Sometimes it is OK to walk away from a friendship. Would you be happier and better off without her in your life?

Ormirian · 27/12/2010 19:47

She's funny and affectionate and she gives a lot of herself - when she's not in bits or pissed.

OP posts:
onepieceoflollipop · 27/12/2010 19:48

I don't think you should feel guilty. Some friends are difficult/negative and eventually it can grind you down. (I don't mean people going through a temporary bad time/crisis) I mean when people like your friend are very self absorbed and have continual crises.

There is a woman at my dd's school like this (her child is in same class). I have honestly never exchanged greetings or had any conversation with her other than her moaning/complaining/being negative. I admit that at times I avoid her as in reality things aren't that bad for her, she is just a moaner. (and if that makes me horrible, so be it). I wouldn't mind so much if we had ever been friends, but I don't know her very well and she just whinges all the time.

TheProvincialLady · 27/12/2010 19:48

I would guess the reason she has not replied to your text is that she has spent christmas totally trollied. You have nothing to feel guilty about...being a good friend does not extend to enabling their alcohol problem and it certainly doesn't extend to risking ruining christmas for your children.

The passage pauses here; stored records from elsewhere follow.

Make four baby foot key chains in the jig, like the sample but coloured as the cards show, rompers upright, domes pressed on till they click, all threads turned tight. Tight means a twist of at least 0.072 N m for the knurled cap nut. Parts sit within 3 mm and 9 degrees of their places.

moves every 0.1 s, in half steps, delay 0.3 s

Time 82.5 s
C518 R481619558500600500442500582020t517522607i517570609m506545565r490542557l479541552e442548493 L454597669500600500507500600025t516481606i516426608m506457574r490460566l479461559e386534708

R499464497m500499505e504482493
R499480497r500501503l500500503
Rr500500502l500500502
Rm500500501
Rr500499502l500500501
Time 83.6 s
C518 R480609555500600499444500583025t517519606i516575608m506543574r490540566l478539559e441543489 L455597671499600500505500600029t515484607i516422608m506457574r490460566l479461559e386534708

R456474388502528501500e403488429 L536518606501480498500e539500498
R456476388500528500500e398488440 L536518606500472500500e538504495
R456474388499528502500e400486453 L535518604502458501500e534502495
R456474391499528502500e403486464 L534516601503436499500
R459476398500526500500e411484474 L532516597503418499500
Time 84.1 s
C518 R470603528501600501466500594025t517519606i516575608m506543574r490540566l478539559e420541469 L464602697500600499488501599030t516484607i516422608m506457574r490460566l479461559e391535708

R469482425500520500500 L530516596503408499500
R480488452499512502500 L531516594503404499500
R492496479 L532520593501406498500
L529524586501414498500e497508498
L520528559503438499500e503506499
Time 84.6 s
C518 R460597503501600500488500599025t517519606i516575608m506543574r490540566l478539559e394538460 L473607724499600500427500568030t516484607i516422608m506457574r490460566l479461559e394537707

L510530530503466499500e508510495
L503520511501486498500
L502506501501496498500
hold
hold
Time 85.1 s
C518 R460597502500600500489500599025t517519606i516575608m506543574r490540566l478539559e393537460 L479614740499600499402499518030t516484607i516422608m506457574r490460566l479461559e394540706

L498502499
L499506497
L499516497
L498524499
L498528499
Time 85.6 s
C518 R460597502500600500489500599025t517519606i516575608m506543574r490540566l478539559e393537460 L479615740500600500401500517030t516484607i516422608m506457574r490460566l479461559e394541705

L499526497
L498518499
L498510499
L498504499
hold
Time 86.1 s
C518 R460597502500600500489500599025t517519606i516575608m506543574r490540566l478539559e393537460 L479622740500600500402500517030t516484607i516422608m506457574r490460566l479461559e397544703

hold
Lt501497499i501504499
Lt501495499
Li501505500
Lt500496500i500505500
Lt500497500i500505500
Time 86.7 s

Do think about why you attract mainly unstable friends. I have a good friend who is like this and it says a lot about her need to be a rescuer, to be needed and to be the one that other people look to for advice as it proves how together she is (she isn't, really). One or two friends like this might be normal, but 'most' isn't.

onepieceoflollipop · 27/12/2010 19:49

Perhaps she needs to confront her drinking issues (no idea whether that is something you would feel comfortable bringing up with her or not?)

MummieHunnie · 27/12/2010 19:51

I don't think it was down to you to have her around for xmas day. I think it is a pretty poor freind to send a lone text when her husband has left her days before xmas.

LittleMissHoHoHoFit · 27/12/2010 23:06

Orm, you contacted her within 24 hours of finding out she had split from her P. You contacted her on a day that is generally exclusively family, and it was a huge thing to contact someone on such a subject in the middle of your christmas.

If she had needed you I am sure she would have called you back.

Please don't feel guilty, you have been a wonderful friend.